In the remote, fog-shrouded town of Millhaven, superstition holds sway, and silence is salvation. Embarrassed radio DJ Jack Mercer is back in his hometown in one final attempt at salvaging his career, going live on a Halloween broadcast to reveal the town's darkest tale: the Revenant, a ghost said to take one soul every decade. But Millhaven's inhabitants—tightly lipped and haunted by centuries of guilt—won't talk about the curse, forcing Jack to rummage through decaying archives and deserted buildings for clues. When he discovers a decades-old diary of Evelyn Carter, a woman who disappeared while searching for the Revenant, Jack learns a chilling truth: the villagers' forebears summoned the creature, sacrificing lives for temporary peace. Jack knows the Revenant is no legend as his broadcast plans come apart—equipment breaking down, figures haunting the abandoned town hall. It's alive. And it's hungry. Halloween night, Jack's live broadcast, and the town's suppressed transgressions boil over. The listeners are overwhelmed by shrieked voices through static images of their worst regrets.

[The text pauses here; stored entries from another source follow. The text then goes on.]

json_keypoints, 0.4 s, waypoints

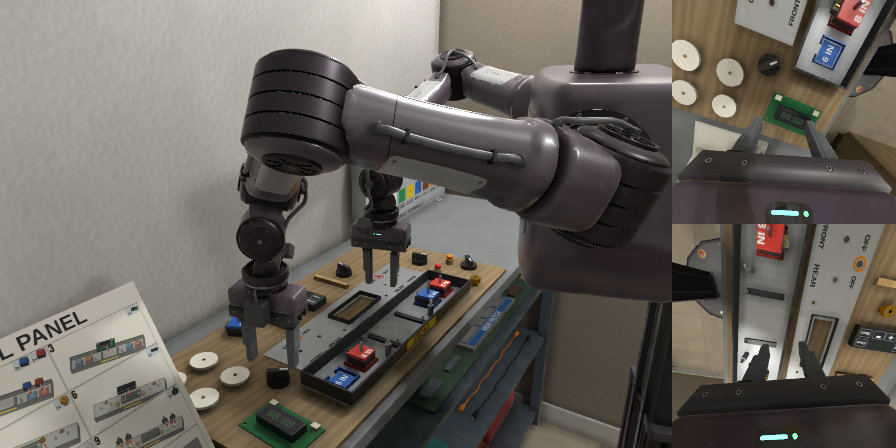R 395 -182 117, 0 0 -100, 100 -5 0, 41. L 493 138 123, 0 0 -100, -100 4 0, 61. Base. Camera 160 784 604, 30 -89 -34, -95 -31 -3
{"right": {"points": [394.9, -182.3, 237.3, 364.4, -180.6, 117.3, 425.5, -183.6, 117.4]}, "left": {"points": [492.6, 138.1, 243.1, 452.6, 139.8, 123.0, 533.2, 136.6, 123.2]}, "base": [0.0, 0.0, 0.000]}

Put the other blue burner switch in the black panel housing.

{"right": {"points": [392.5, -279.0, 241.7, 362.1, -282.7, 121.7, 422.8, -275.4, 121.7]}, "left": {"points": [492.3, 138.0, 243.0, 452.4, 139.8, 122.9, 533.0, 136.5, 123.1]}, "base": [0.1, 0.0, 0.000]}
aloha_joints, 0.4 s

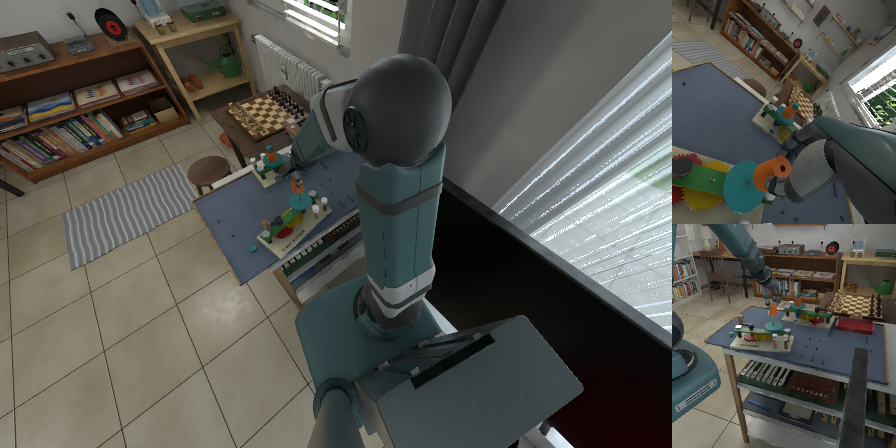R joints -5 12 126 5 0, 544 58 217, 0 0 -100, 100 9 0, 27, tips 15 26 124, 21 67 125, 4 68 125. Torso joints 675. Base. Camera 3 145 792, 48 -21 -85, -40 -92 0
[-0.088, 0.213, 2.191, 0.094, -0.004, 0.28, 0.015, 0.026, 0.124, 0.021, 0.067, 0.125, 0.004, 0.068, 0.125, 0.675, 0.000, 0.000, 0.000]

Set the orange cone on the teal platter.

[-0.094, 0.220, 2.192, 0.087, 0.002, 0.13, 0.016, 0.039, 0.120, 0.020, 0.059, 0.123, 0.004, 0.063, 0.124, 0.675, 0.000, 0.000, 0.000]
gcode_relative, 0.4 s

Cornered in the hall with the Revenant's claws around his throat, Jack is presented with a terrible decision: die to shatter the cycle or escape, dooming Millhaven to perpetual suffering. But the Revenant has an endless hunger, and Jack's broadcast—a twisted, repeating scream—could have released the curse into the world. A terrifying investigation of guilt, complicity, and the price of truth, The Last Broadcast poses the question: What if the things we bury never die? And what if the horror we dread most is the horror we've already become?